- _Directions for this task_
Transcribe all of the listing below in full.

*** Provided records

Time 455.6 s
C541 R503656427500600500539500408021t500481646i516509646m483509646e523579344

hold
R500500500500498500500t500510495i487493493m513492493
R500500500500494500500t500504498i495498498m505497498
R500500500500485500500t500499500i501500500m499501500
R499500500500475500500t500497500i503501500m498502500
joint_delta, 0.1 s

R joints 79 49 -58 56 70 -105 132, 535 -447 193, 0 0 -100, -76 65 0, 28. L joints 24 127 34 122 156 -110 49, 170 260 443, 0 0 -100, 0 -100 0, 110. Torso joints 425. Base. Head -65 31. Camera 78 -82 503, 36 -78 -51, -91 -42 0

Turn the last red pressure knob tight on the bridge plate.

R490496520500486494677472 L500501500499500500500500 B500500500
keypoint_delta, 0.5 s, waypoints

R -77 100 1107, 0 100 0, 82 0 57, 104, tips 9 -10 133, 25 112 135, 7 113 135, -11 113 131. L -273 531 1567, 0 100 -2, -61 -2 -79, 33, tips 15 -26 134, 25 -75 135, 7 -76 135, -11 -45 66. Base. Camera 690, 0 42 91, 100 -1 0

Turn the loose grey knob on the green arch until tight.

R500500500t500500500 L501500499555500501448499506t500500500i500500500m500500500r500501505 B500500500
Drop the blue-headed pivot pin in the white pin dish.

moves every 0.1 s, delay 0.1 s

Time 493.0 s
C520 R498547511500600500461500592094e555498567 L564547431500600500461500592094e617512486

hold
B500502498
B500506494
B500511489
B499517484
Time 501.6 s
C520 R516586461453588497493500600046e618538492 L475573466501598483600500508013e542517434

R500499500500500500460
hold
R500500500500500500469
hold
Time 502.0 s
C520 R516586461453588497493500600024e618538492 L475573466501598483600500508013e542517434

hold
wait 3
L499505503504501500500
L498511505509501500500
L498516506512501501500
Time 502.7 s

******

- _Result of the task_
Time 455.6 s
C541 R503656427500600500539500408021t500481646i516509646m483509646e523579344

hold
R500500500500498500500t500510495i487493493m513492493
R500500500500494500500t500504498i495498498m505497498
R500500500500485500500t500499500i501500500m499501500
R499500500500475500500t500497500i503501500m498502500
joint_delta, 0.1 s

R joints 79 49 -58 56 70 -105 132, 535 -447 193, 0 0 -100, -76 65 0, 28. L joints 24 127 34 122 156 -110 49, 170 260 443, 0 0 -100, 0 -100 0, 110. Torso joints 425. Base. Head -65 31. Camera 78 -82 503, 36 -78 -51, -91 -42 0

Turn the last red pressure knob tight on the bridge plate.

R490496520500486494677472 L500501500499500500500500 B500500500
keypoint_delta, 0.5 s, waypoints

R -77 100 1107, 0 100 0, 82 0 57, 104, tips 9 -10 133, 25 112 135, 7 113 135, -11 113 131. L -273 531 1567, 0 100 -2, -61 -2 -79, 33, tips 15 -26 134, 25 -75 135, 7 -76 135, -11 -45 66. Base. Camera 690, 0 42 91, 100 -1 0

Turn the loose grey knob on the green arch until tight.

R500500500t500500500 L501500499555500501448499506t500500500i500500500m500500500r500501505 B500500500
Drop the blue-headed pivot pin in the white pin dish.

moves every 0.1 s, delay 0.1 s

Time 493.0 s
C520 R498547511500600500461500592094e555498567 L564547431500600500461500592094e617512486

hold
B500502498
B500506494
B500511489
B499517484
Time 501.6 s
C520 R516586461453588497493500600046e618538492 L475573466501598483600500508013e542517434

R500499500500500500460
hold
R500500500500500500469
hold
Time 502.0 s
C520 R516586461453588497493500600024e618538492 L475573466501598483600500508013e542517434

hold
wait 3
L499505503504501500500
L498511505509501500500
L498516506512501501500
Time 502.7 s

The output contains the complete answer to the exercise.